SOUTH SALT LAKE — State conservation officials say they recovered five dozen waterfowl, including 59 ducks, that were hunted in Idaho and illegally left for waste in a Utah dumpster last week.
The 59 ducks and one Western grebe were discovered in a dumpster in an industrial part of South Salt Lake and reported to the Utah Division of Wildlife Resources, said DWR conservation officer Josef Lehr on Thursday. There was no attempt to salvage meat from the birds.
Officials said they were able to identify an individual involved in the case. After a short investigation, they determined the birds were harvested in Idaho before they were brought to and dumped in Utah, with multiple individuals involved. The division did not share the identity of anyone involved in the case or how many were involved.
It is illegal in Utah to allow wildlife to waste, even if the game killed was brought over from another state, Lehr explained. Like other forms of poaching, the severity of the crime depends on the case and ranges from a misdemeanor to a felony.
“You can legally harvest something; but once you transport it to Utah and dispose of it illegally in Utah, you’ve committed a violation in Utah,” Lehr said. “We want to make sure all hunters and anglers use the edible portions of meat from animals that they harvest legally, so that way we can sustain hunting and fishing for future generations.”

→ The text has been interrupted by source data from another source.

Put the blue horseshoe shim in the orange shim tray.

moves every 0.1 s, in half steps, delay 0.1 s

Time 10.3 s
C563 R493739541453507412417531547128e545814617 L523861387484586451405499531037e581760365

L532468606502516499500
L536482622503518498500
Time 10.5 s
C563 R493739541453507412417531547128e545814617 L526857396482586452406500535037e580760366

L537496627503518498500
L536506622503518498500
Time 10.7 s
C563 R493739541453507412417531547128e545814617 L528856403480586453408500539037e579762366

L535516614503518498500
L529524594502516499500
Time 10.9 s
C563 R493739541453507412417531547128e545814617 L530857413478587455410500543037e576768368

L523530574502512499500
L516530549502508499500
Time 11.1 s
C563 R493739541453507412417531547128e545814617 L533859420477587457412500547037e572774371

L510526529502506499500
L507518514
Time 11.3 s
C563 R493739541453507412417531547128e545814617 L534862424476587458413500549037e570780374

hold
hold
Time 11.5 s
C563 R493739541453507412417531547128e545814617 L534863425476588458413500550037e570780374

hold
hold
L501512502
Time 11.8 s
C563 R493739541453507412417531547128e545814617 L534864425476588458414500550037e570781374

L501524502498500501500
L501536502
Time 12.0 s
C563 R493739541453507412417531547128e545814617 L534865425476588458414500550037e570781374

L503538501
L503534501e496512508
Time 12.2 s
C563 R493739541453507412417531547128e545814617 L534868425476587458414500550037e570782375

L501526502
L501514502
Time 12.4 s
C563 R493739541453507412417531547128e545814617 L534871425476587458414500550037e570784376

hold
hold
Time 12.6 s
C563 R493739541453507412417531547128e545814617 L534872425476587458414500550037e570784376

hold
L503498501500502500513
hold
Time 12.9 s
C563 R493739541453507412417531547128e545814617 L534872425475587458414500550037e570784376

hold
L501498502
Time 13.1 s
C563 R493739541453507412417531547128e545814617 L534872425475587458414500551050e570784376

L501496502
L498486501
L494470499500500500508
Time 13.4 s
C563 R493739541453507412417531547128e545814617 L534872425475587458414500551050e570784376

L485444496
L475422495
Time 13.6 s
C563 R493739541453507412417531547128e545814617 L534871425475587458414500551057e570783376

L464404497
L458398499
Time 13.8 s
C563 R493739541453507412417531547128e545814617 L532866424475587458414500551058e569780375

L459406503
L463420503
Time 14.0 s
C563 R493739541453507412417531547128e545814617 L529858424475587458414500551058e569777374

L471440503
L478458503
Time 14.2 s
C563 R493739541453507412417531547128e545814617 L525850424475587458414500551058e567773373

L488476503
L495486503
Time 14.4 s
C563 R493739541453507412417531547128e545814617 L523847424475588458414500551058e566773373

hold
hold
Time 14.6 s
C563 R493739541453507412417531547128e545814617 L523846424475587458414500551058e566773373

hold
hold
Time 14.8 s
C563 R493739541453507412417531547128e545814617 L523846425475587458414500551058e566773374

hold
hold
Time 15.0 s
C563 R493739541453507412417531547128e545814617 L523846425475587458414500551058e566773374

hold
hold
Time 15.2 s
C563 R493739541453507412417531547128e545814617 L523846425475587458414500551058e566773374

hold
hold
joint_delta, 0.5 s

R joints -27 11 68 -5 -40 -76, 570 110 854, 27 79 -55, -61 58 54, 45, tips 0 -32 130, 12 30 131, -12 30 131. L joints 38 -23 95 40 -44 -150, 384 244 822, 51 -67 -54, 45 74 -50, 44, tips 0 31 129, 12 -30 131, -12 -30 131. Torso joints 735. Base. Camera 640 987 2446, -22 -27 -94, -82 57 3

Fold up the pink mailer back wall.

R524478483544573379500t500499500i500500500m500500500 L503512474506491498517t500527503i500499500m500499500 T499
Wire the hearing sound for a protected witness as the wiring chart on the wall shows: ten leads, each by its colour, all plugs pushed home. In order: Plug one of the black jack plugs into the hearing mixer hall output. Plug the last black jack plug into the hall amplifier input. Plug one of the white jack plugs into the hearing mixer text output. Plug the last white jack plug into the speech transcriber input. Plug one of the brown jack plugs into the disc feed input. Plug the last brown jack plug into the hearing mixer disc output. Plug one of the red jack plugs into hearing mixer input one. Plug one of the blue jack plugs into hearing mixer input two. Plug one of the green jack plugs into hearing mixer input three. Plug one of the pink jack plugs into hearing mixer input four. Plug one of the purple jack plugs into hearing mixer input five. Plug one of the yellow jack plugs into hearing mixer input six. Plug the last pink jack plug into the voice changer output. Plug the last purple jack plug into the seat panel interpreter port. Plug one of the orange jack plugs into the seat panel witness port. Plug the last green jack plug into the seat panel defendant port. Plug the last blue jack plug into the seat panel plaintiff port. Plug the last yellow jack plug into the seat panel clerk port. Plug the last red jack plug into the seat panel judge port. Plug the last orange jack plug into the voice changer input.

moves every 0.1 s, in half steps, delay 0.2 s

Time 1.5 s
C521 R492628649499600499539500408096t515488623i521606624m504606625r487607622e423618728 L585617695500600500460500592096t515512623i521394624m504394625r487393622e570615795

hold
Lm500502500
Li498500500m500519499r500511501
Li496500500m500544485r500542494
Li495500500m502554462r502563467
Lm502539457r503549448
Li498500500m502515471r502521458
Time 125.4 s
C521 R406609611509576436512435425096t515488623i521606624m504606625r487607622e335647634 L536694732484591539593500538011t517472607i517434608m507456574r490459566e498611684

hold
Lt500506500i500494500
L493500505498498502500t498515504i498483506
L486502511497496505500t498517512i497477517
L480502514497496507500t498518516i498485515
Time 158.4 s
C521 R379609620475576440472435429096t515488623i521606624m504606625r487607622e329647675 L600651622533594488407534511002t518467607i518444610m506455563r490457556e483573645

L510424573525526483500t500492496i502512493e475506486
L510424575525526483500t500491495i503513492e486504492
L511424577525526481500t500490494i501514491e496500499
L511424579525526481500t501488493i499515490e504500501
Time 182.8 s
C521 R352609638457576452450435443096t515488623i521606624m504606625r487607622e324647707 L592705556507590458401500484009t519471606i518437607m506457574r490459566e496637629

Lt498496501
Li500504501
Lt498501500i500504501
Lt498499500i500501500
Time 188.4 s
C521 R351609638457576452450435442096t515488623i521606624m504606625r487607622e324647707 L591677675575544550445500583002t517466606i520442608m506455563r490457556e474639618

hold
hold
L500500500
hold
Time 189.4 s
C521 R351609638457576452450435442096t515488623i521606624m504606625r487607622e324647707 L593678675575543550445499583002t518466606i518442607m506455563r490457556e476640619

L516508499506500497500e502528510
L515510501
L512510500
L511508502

In this case, it is illegal to waste the breast meat of the duck. The same goes for usable meat from other animals like fish fillet or the four quarters of a deer or elk carcass. For example, two people were cited earlier this year after 260 fish were found left to waste in Syracuse.
The DWR is working with officials from the Idaho Fish and Game in the investigation since the ducks were hunted in Idaho. The agency is planning to pursue charges in the case in Utah, but the case remains under investigation, Lehr said.
Conservation officials praised the individual who came across the dead waterfowl and reported it through the agency’s UTiP hotline. Anyone who spots the illegal killing of animals or suspects a poaching case is encouraged to call 800-662-3337 or report it online through DWR’s website.